Wednesday, July 1, 2015

THE SEQUEL: Kids Argue and Parents' Ears Bleed

  About 5 years ago Diana Krall came to the Hanford Fox Theater.  I didn't care about the $50 for the ticket. I was going and I was going to love it.  I went.  I loved it.  I love jazz and I love love love jazz piano.  I just couldn't believe how good she was.  I wanted to be able to do that.  I already had a sultry  smooth high alto voice (gained from lack of sleep not cigarettes like other jazz singers) and all I needed to do was learn to make my fingers dance around on the piano.  I bought Alfred's Adult Piano course and sat down before my children's keyboard.  I placed my fingers on the C chord and let loose.

  I sucked.  I really sucked.  It sounded horrible.  It sounded horrible for not just one day but every day for days and days and days.  It was how Diana Krall must have sounded when she was 6 months old.

ANALOGY SEGUE 

  I keep expecting my children to wake up one day and not argue.  I expect them to be able to Diana Krall their words into this beautiful jazz arrangement where the drums combine with the upright bass and the piano answers back in a perfect cascade of musical genius but most days they are just hitting each other over the head with their upright bass and drum set.  Most days the music they do make sounds like me trying to play "Jingle Bells" on our dusty old keyboard.  
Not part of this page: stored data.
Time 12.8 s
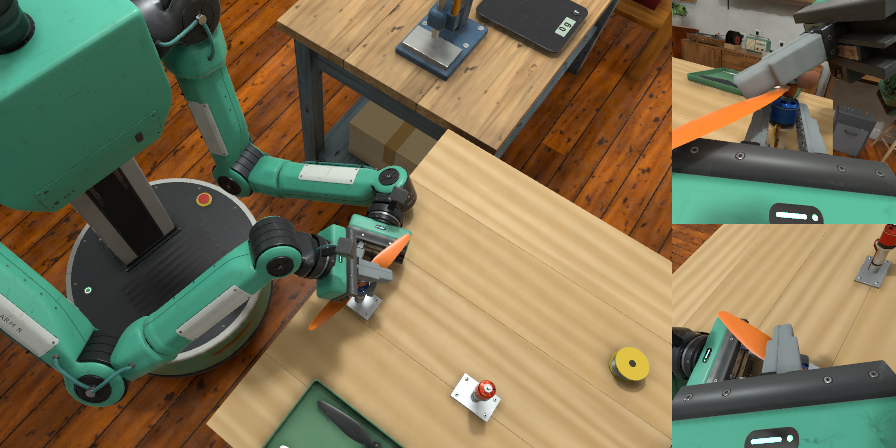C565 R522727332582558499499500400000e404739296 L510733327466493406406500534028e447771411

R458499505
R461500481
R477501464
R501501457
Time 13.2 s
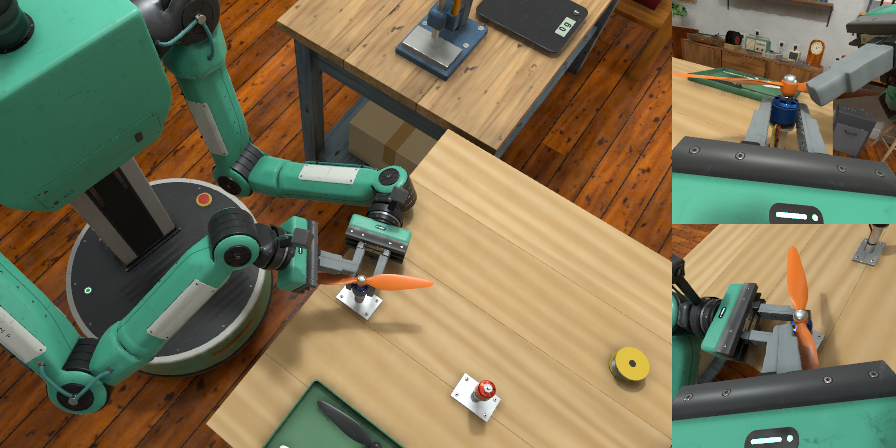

  It has taken me close to ten years of parenting to figure out that it is going to take them their ENTIRE LIVES to figure out how to communicate in love with the people they live with every day.  You know how i figured it out?  I'm married to someone I need to communicate with every single day and it has taken us years and years to practice and perfect that and we still don't have it down perfectly.  And we're grown ups.  And then I had another epiphany right after the first epiphany...that's called a double epiphany.

  Teaching my children to communicate is exactly like pre-pre-marital counseling.  I mean exactly.  The communication counsel I give them is almost word-for-word what most communication chapters in marriage books say.  I am bold enough to declare right here and right now that if you are willing to put in the time to pre-pre-marital counsel them now, I dare say there are some future spouses out there that will give you many thanks.  

  I know I said all that and now you expect the formula but that's not how loving communication works.  It's not a science, it's a musical...I mean music.  One of the first pieces of advice that a music teacher gives to a student is listen to the greats.  Tune your ear to what great music sounds like.  Music will then be caught not just taught.  If you are a bad example of loving communication then that is what will be caught in your home.  Maybe the following checklist is something that you need to ask the Lord to change in your life.  I keep it in the front of my brain when I'm communicating with my husband.  The entire Bible is our manual on loving communication but if I had to narrow it down to the passages that I read out loud to my kids while they glare at each other after a fight it would be James 3, I Corinthians 13, and Philippians 2.  There's a deeper need for a specific type of communication with the people you live with every day.  Without it your home is not a peaceful home at all.  I keep it in the front of my brain when I'm communicating with my husband.  I'm going to keep this checklist super simple and to the point. I'm not smart enough to make it fancy anyway.

  •   Think the best of people's words.  If he says, "I don't want to play that right now," don't translate that in your mind to "I don't ever want to play your games because you're stupid and your ideas are stupid and I have better ideas and we're going to do my ideas every time because they're better."  That's called an Intentions Translator and no one should allow them in their brain.  Don't change the meaning of people's words.
  •   It is better to be kind than to be right.  I reiterate...IT IS BETTER TO BE KIND THAN TO BE RIGHT.
  •   Just because their opinion is different doesn't mean they are wrong or trying to be contrary.  They just have a different opinion.  
  • When someone is telling you about how you hurt their feelings or how something is annoying them, listen with no rebuttal-preparing going on in your brain.  It doesn't matter that the same thing doesn't hurt or annoy you.  It is better to be kind than to be right.
  • If the communication is not constructive then shut your face until it is.
  • NEVER speak in absolutes.  It's straight lying with your ugly mouth.
  • Not being easily offended shows maturity.  Letting stuff go quickly shows maturity.  You want to be babies forever?  Grow up and don't be so sensitive.  
  • Being kind is better than being right.
    Communication is never going away.  I tell my kids they will be doing two things every day of their life so they might as well learn to do them efficiently....chores and communicating.  I know.  I'm such a dream-killer.

  They've got to figure out how to live with people that drive them crazy.  I'm sure I'll blog about this again in a month because we'll never be done working on it.  Now you'll have to excuse me, I hear raised voices.